Wirft er sich in seine Ministerämter, die nie so richtig Spaß machen. Rekrutenausheben für Amerika geht zwar seinen Gang, aber Sehnsüchte bleiben, immer wieder die nach »dem Land, wo die Zitronen blühn«. Er lässt es in »Wilhelm Meister« Mignon sagen. Aber es ist seine Sehnsucht, die ihn dann, September 1786, wirklich gen Italien treibt, Genitalien, wie man später beziehungsvoll witzelt. Er reist inkognito als Maler, Filippo Miller, tedesco, pittore und es geht ihm blendend.
Schiller, dem es niemals so ging, beschreibt’s so:
Während er in Italien malt, müssen die Voigte und Schmidts für ihn wie die Lasttiere schwitzen. Er verzehrt in Italien fürs Nichtstun eine Besoldung von 1800 Thalern und sie müssen für die Hälfte des Geldes doppelte Lasten tragen.
Er ist, laut Brief an Herder in seinem Leben das erstemal unbedingt glücklich.
Vielleicht, weil er gelernt hat, er ist erstens nicht Minister oder Maler, sondern Dichter und weil er in dieser Stadt Rom die Liebe kennenlernt, so wie die Antike sie kannte, die große erotische, in lebendiger Form mit Namen Faustina, einer Gastwirtstochter, wie man bis vor kurzem annahm. Jetzt hat man herausgekriegt, dass diese Faustina zwei Jahre vor seinem Aufenthalt in Rom starb. Nun gut, wir haben wieder ein Geheimnis und wir haben die »Römischen Elegien«.
Der verlassenen von Stein taten sie nicht wohl aber sie hielt sie für schön.
Eckermann übrigens war derjenige, der uns verriet, dass Goethe noch andre Gedichte geschrieben habe, die die Welt unsittlich zu nennen pflegt, gemeint ist »Das Tagebuch«, in dem der Dichter das Scheitern eines intimen Aktes bei einem Dienstmädchen durch plötzliche Impotenz erzählt. Erst durch die Erinnerung an seine Liebste daheim meldet sich Der da, sein Iste und erigiert. Gibt es ein schöneres Liebesgedicht für die Frau, die vier Jahre vorher seine Frau wurde, Christiane Vulpius.
Die »Weimaraner« nennen sie seine Hure, seine dicke Hälfte, die verletzte von Stein sein dummes Verhältnis, die freche Bettina von Arnim, die vom Meister unbedingt ein Kind wollte, damit es ein Halbgott würde, beschimpft sie als eine toll gewordene Blutwurst.

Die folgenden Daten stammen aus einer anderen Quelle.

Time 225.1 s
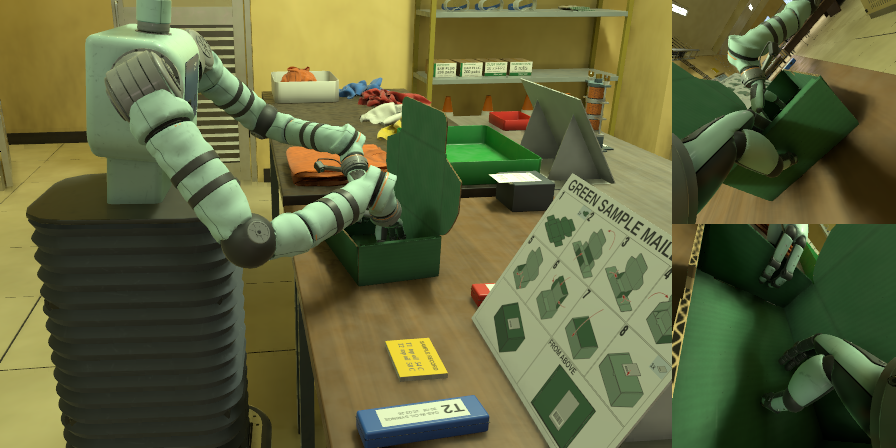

Nur für Mutter Goethe ist Christiane ein herrliches, unverdorbenes Gottesgeschöpf. Er bekennt sich zu ihr, die ein Kind von ihm erwartet, das Pfuiteufelchen, wie sie es nennen, bekennt sich zur freien Liebe, eine ungeheure Provokation für Weimar, wo jeder Betuchte Maitressen haben kann, sie aber nicht ins Haus holt. Das lässt ihn sein Carl dann auch bezahlen. Es kostet ihn für drei Jahre das Haus am Frauenplan. Er zieht vor die Tore der Stadt, hält dort mit ihr seine Schlampampstündchen.
Im Sinne der Subordination
Es ist die Zeit der Annäherung an Schiller. Dieser hatte lange um ihn geworben. Was dann draus geworden ist, nennen manche Freundschaft, andere einen Kampf, der beide zum Gipfel der Kunst führt. Der Biograf, Richard Friedenthal, beschreibt das Verhältnis beider so: Es ist kein »Hand in Hand« geworden, eher fast eine Art Waffenstillstand zwischen zwei großen Mächten, die sich aufs höchste respektieren.
In der Zeit, als dann die Kinder auf den Straßen sangen es kommen die Franzosen, um zu prügeln die Großen, war das freilich anders.Der geadelte Goethe, dessen Jahresgehalt sich gut auf das Zehnfache der Jenenser Professoren belief, gehörte zu den Großen, Schiller und Fichte nicht, Herder auch nicht. Ihnen allen war diese Revolution einmal Hoffnung. Goethe treibt sie ihnen aus. Die Mittel sind unterschiedlich. Seinen ehemaligen Lehrer Herder lehrt er jetzt folgendes: Ich nehme jetzt die Grundsätze meines gnädigsten Herrn an, er gibt mir zu essen, es ist daher meine Schuldigkeit, daß ich seiner Meinung bin. So hatte Carl August wieder einmal recht, wenn er meinte: der deutsche Mann ist mit dem Sinne der Subordination geboren.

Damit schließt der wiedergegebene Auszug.